QA Specialist, 12 month fixed term contract (Extended days)

Are you ready to make a difference in the world of pharmaceuticals? As a QA Specialist at the Bulk Drug Substance (BDS) facility at ADMF, you'll play a crucial role in ensuring the quality and compliance of our products. Your expertise will be vital in overseeing manufacturing, testing, labeling, and storage processes to meet GMP regulations and product authorizations. You'll collaborate with various departments to optimize patient supply and ensure the safety, quality, and efficacy of our products. This shift position operates on extended days, offering a dynamic work schedule that keeps you engaged and challenged.

Accountabilities:

• Provide quality and cGMP input and oversight for all commercial manufacturing in the BDS facility.
• Review and approval of executed batch records in accordance with Alexion’s internal procedures and GMP principles.
• Review and approval of Master Batch Records in accordance with Alexion’s internal procedures and GMP principles.
• Review and approval of Master electronic Batch Record recipes in accordance with Alexion’s internal procedures and GMP principles.
• Review and approval of technical support documentation. (Examples include cleaning, process, method validation).
• Review and approval of functional area documentation (SOPs, Work Instructions, technical reports and protocols).
• Participate in quality risk assessments and provide quality oversight to ensure quality risk assessments are effectively maintained/controlled.
• Provide support and expertise for inspection readiness activities, during health authority inspections including interaction with inspectors, responses to inspection observations, to monitor progress of follow-up actions.
• Provide oversight of quality management system activities including Preventive Maintenance, Deviation Management, and the Change Control Programs.
• Provide quality oversight of calibration and preventative maintenance criticality assessments as required.
• Author, review, and approve Quality Related Procedures as required.
• Support the Supplier Management Program.
• Complete review and releasing raw materials and components as required to support manufacturing operations.
• Develop and report quality metrics.

Essential Skills/Experience:

• English fluency written and spoken (the Company language).
• Strong verbal and written communication skills with well-structured communication and presentation ability.
• Ability to operate efficiently in a complex matrix organization and international environment.
• Minimum 3 years in pharmaceutical and/or biotech industry.
• Strong mature leadership and interpersonal influencing skills.
• Sound awareness and understanding of pharmaceutical business, especially with regards to quality and regulatory requirements.
• Academic degree in natural or applied sciences (Pharmacy, Biology, Biotechnology or Engineering).

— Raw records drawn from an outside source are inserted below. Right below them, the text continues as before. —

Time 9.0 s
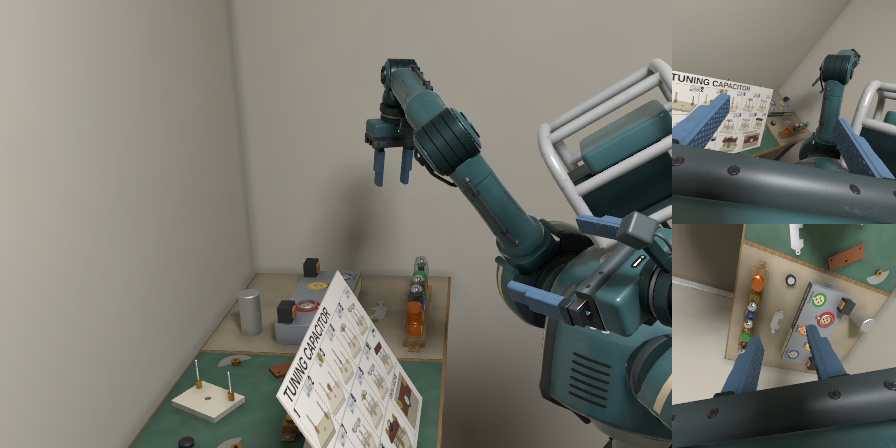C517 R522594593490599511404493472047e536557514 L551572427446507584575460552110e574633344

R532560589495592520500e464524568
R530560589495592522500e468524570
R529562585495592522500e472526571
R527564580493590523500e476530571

Desirable Skills/Experience:
• Good analytical, problem-solving, and negotiation skills.
• Cultural Awareness and Positive attitude in managing change.

At AstraZeneca, we are driven by a passion for innovation and a commitment to improving lives. Our unique culture combines the agility of a biotech with the resources of a global biopharma, allowing us to lead the way in rare disease research. We foster an environment where ideas flourish, connections are made, and every day brings new opportunities to make a meaningful impact. Join us in our mission to change lives for the better.

Ready to embark on this exciting journey? Apply now to become part of our team!

AstraZeneca embraces diversity and equality of opportunity. We are committed to building an inclusive and diverse team representing all backgrounds, with as wide a range of perspectives as possible, and harnessing industry-leading skills. We believe that the more inclusive we are, the better our work will be. We welcome and consider applications to join our team from all qualified candidates, regardless of their characteristics. We comply with all applicable laws and regulations on non-discrimination in employment (and recruitment), as well as work authorization and employment eligibility verification requirements.